Volume 33, Number 8 · May 8, 1986

Right Man, Wrong Job

By Robert M. Adams
Diary of the Cavaliere Bernini's Visit to France
by Paul Fréart de Chantelou, edited with an introduction by Anthony Blunt, annotated by George C. Bauer, translated by Margery Corbett

Princeton University Press, 366 pp., $49.00

Bernini in France: An Episode in Seventeenth-Century History
by Cecil Gould

Princeton University Press, 158 pp., $29.00

The old castle-fortress of the Louvre was originally built by a restless, truculent monarch, Philip II Augustus, starting in 1204; it stood outside the walls of Paris as a military redoubt while the French kings occupied that structure on the Ile de la Cité known today as the Palais de Justice.
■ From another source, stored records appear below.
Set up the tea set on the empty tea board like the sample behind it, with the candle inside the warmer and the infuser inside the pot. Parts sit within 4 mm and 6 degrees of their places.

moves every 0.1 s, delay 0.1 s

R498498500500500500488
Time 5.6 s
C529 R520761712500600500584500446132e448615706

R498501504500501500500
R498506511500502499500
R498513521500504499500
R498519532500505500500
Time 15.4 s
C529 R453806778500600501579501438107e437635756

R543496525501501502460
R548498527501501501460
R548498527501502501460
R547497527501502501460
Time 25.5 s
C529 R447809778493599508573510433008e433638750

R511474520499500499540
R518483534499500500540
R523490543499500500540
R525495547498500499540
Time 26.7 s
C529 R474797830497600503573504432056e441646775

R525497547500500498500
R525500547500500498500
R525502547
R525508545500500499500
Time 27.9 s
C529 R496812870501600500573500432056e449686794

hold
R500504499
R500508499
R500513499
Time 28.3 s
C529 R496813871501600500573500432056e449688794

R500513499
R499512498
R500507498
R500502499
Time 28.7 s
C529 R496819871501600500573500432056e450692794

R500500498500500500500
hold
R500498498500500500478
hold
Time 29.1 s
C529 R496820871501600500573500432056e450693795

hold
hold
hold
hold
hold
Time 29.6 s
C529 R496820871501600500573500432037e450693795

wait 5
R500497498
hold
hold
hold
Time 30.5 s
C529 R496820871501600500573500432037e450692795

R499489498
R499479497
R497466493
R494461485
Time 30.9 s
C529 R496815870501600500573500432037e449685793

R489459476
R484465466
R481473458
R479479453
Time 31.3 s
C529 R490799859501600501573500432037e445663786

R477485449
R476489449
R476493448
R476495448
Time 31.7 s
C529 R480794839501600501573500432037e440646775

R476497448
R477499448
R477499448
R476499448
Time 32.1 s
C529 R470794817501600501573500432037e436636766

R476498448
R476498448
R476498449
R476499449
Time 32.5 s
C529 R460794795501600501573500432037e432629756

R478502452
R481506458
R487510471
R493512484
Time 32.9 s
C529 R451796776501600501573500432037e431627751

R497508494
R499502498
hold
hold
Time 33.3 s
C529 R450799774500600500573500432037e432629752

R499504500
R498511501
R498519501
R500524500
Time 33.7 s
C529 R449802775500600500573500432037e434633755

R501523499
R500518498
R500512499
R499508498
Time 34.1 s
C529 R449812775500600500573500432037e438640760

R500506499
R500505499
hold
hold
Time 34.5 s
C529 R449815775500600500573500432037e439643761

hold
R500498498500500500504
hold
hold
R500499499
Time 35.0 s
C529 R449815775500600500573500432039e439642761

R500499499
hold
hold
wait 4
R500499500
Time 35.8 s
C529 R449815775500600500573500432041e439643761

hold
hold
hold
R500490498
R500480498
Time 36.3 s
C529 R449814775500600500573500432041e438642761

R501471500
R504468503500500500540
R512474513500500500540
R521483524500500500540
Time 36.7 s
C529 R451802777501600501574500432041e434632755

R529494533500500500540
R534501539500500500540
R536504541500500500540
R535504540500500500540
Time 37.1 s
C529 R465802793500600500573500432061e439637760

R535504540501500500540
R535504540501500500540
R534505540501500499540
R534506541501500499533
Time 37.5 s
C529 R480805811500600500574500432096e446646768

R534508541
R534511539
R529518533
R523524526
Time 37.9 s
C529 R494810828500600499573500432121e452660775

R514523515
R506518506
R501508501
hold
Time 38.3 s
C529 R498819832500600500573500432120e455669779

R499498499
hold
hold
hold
As a fortress, the Louvre was steadily enlarged by a succession of monarchs until in the sixteenth century François I resolved to tear down the medieval castle and raise in its place a château in the then new 'Italian' style. But converting a fort to a royal residence was a tremendous project, progress was slow because of wars both foreign and domestic, and from monarch to monarch the plans kept changing. After successive revisions and additions by Henri II, his widow Catherine de Médicis, Henri IV, and Louis XIII, the still expanding structure was left in a considerable muddle.